A crucial application component that I haven’t dived deep into the previous article is the application data layer, or database layer, of the application. The values or data of the application can be stored in various ways, but modern applications usually use databases. Databases are everywhere and used in our routines every day: When we make payments, check social media, shop online, view media, book a hotel, etc. They even sit on all of today’s modern smartphones. They play an essential role in the way value from data is delivered, therefore it is important to look at Database Management, and dive deeper into aspects like RDBMs, NoSQL, NewSQL, ACID, CAP, Consistency levels, and other design patterns.
Relational Database Management Systems
Databases started to emerge in the 70s, based on Edgar Codd’s idea to store values in tables, rather than using the linked list methods. By storing values into relational structures we can insert, delete and edit more easily, without the need to constantly rewrite all links and pointers to the other values. These relational data structures are called tables, whereas each set of values is a column, and each line item inside a table is called a row. The structure and dependencies between these relational tables are called the (database) schema.
Relational databases became extremely popular and resulted in wide usage and deployment of relational database management systems (RDBMs). The majority of RDBMs use SQL (Structured Query Language) for organizing and retrieving the data.
When the first databases emerged the only way to scale these databases was to use more powerful hardware and infrastructure: faster servers, with more capacity. Adding more power (processing power, memory) to an existing system to reach a desired state of performance is called scale-up or vertical-scaling. Because vertical-scaling is limited to the upper capacity of a single server, the industry started to work on another kind of scaling, which is horizontal-scaling. Horizontal-scaling, or scaling-out, means adding more servers (machines) to a distributed network of databases.
Distributed databases, contrasting to single-machine databases, distribute (or copy) data to multiple instances (network of nodes or machines). Instead of using the computing power of only one computer, the distributed model allows to spread the tasks over multiple machines. This improves performance. Double the amount of hardware resources typically means double the amount of size and performance. Linear scalability is the term used to achieve an equal percentage increase of output when the input is doubled.
Tip: If you want to learn more about distributed databases and systems, I highly encourage you to read the book “Designing Data-Intensive Applications”, written by Martin Kleppmann (2017).

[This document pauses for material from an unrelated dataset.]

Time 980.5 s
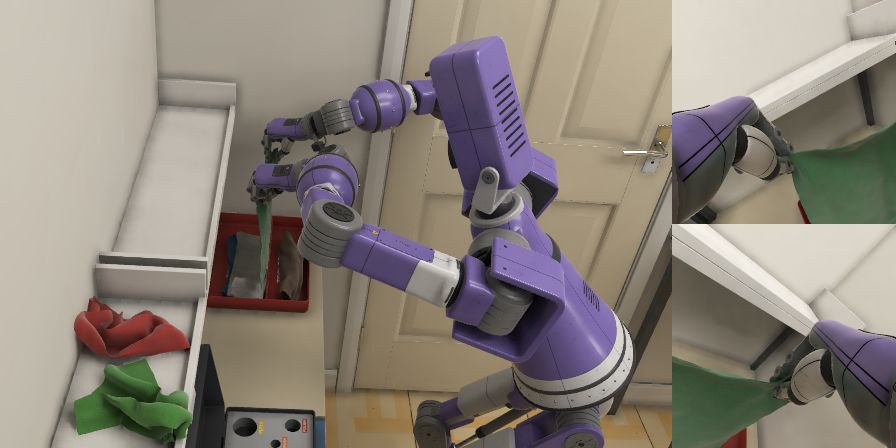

Non-distributed and distributed databases exist in many variations and typically differ in functionality, performance, availability and consistency. The most popular databases I have categorized by type and name in the overview below. Some of these databases also do a form of data distribution, although they don’t scale performance horizontally. For that reason they have been grouped in a separate category.
- Non-distributed relational databases are based on a predefined relational model using tables with rows and columns. Non-distributed relational database share all the storage with the same processing unit. The default query language for relational database management systems is SQL.
- Distributed databases are databases in which storage devices are not all attached to a common processing unit and which is controlled by a distributed database management system. The distributed cluster of shared-nothing nodes uses a relational data model which can handle SQL.
- File based data stores work with files, which are are stored on file systems. Indexes can be used to more quickly retrieve results.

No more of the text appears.